Truncate unevenly covered BAM file at certain coverage
2
0
Entering edit mode
5 months ago
predeus ★ 1.7k

Hello all,

This is basic enough question, but I can't seem to find the answer online.

I have a BAM from RNA-seq alignment which is very unevenly covered. However the mean coverage is huge (~100,000x - it's a mitochondrion).
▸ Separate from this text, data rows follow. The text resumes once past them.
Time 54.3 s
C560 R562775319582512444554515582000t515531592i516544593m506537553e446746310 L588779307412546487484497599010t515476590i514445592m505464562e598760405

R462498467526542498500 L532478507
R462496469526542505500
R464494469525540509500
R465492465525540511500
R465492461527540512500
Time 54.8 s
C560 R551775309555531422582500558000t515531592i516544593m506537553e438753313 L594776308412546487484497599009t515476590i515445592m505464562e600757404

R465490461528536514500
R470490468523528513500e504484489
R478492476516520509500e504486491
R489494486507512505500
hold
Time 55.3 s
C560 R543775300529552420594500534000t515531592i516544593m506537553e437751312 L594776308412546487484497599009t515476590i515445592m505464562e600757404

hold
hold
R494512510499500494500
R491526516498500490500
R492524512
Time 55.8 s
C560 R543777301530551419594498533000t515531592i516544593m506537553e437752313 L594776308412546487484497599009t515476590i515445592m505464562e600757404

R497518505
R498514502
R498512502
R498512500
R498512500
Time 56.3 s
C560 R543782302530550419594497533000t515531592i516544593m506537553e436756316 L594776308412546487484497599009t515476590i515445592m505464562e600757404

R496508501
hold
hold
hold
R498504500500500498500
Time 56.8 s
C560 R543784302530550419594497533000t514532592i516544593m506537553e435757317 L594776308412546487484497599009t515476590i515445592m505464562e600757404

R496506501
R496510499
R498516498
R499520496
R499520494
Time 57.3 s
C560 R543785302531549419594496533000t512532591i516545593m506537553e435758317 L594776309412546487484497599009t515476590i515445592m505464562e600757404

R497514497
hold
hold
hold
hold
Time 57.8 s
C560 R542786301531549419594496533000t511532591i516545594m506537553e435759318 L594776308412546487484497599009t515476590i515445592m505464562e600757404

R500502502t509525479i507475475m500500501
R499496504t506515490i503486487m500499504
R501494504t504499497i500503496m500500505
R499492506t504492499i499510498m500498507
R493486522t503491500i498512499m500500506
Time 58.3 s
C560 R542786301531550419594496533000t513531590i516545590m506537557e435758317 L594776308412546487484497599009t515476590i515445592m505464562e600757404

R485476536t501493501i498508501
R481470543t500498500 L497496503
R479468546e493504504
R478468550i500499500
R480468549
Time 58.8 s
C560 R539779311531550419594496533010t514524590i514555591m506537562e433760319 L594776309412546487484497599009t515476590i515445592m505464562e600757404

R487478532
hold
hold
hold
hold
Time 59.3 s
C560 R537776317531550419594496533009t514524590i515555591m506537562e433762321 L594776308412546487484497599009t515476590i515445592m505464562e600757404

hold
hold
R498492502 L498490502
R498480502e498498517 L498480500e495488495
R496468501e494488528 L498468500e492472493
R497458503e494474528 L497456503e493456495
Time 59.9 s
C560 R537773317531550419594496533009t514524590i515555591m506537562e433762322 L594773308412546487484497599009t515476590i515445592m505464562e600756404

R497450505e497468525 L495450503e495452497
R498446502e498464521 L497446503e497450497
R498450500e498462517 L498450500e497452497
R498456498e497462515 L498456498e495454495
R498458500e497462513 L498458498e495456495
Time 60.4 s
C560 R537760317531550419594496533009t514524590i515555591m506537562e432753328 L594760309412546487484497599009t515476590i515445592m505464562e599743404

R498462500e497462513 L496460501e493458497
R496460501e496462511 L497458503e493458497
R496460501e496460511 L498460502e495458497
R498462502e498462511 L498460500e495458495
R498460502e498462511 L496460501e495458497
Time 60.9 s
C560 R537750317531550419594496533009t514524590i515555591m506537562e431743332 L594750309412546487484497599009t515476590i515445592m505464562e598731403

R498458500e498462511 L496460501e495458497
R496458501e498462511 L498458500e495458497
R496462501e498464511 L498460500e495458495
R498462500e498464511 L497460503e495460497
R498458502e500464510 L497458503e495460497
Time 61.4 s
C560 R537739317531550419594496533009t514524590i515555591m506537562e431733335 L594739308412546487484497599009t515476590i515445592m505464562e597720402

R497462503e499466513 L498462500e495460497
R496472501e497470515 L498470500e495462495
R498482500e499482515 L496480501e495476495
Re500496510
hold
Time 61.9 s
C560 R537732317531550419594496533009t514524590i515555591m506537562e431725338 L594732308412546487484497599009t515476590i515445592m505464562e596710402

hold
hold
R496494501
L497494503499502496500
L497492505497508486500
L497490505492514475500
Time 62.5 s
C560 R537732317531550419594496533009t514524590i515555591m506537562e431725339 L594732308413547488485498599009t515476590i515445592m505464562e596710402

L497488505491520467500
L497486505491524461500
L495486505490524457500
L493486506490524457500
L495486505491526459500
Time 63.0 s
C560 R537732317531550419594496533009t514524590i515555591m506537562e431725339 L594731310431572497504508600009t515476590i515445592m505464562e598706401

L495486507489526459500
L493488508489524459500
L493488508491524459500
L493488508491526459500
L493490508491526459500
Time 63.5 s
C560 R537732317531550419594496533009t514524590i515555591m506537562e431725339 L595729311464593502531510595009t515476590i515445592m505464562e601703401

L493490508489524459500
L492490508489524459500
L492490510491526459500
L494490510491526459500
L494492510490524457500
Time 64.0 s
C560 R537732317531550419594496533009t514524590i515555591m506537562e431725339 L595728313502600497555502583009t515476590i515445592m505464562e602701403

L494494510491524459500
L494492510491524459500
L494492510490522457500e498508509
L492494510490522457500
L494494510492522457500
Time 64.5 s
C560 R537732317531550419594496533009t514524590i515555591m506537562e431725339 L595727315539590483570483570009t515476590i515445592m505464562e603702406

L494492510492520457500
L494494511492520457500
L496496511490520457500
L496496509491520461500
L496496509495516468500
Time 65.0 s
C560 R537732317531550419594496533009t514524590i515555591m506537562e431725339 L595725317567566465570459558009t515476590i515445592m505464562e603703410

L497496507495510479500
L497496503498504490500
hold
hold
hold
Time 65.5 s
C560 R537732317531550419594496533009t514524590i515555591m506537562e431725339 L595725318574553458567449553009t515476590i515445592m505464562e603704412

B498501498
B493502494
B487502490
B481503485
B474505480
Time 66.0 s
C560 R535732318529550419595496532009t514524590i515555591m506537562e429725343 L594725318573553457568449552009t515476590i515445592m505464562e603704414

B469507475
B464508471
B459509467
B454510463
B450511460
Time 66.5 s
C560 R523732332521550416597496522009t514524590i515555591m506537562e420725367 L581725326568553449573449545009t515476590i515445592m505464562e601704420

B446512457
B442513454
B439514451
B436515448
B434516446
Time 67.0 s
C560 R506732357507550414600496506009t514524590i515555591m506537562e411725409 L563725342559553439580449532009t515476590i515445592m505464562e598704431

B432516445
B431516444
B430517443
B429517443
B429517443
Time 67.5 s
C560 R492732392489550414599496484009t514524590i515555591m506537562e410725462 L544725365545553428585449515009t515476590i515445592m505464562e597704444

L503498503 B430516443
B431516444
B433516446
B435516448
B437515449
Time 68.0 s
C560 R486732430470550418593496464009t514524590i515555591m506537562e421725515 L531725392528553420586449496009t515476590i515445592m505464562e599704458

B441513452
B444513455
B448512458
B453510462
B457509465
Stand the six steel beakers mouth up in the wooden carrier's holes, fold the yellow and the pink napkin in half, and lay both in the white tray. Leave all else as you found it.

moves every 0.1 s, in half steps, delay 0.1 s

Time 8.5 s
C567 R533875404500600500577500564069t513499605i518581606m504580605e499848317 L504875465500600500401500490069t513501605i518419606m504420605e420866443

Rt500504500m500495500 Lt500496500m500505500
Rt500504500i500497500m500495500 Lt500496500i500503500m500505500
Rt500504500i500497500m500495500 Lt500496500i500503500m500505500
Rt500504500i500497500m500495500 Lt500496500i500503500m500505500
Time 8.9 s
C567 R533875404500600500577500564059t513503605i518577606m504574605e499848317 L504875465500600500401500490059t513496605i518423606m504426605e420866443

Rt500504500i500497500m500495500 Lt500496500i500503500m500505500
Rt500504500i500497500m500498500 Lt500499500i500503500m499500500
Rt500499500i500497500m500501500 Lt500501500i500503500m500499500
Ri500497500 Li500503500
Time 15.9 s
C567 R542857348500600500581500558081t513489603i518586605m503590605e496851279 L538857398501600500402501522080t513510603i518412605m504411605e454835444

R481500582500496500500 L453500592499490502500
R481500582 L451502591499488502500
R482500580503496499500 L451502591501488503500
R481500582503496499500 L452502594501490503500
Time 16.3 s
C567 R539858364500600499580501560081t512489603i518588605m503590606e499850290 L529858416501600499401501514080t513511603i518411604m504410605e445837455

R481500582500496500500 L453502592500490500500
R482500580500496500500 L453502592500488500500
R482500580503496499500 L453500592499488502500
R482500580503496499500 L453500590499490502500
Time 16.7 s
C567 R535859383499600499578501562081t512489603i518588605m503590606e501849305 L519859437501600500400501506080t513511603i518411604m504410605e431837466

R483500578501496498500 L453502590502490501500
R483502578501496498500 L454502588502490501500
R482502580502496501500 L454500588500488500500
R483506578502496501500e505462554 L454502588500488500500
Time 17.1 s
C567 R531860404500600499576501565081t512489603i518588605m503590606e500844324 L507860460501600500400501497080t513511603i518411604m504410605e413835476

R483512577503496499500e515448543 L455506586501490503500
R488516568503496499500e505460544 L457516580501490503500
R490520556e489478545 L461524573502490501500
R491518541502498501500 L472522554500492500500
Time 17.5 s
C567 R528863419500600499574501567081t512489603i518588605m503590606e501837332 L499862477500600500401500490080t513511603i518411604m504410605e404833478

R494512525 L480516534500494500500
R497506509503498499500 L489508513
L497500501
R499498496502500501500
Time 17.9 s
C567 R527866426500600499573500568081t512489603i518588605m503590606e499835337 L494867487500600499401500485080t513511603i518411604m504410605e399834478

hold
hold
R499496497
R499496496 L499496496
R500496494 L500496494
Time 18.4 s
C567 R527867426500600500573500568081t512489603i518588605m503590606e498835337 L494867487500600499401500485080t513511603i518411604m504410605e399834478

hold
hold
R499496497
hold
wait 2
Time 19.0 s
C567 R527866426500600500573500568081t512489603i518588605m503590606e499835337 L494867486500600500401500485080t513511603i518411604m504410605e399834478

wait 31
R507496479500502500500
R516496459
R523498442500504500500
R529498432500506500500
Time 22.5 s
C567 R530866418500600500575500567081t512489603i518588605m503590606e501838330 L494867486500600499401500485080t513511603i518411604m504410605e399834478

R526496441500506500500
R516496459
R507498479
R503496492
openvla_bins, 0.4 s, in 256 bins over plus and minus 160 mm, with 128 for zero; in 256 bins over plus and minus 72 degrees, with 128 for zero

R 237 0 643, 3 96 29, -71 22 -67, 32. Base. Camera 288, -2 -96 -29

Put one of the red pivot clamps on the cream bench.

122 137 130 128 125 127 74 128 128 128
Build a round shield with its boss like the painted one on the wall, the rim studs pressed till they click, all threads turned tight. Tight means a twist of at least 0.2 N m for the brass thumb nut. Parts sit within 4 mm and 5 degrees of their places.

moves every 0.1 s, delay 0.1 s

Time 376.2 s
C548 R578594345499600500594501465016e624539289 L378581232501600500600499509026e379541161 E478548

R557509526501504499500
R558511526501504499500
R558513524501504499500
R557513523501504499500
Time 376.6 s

I want to use it for polishing, so I would like to retain about 100x "sliding window" (or simply at any given nucleotide) coverage across the whole chromosome, and lose the rest.

How can I achieve this?

Thank you in advance, as always

UPD: Apparently, there's a discussion here that directly answers my question.

samtools bam • 462 views
1
Entering edit mode
5 months ago

use the option -s of samtools view

1
Entering edit mode

Nice, my current version of samtools (1.7) doesn't even have that yet! Thank you very much.

0
Entering edit mode

All right, I've read about the option and still can't figure out how to use the "filter expressions" for coverage-based filtering. I might be missing something obvious...

0
Entering edit mode

my bad. I meant option -s not option -e. (fixed)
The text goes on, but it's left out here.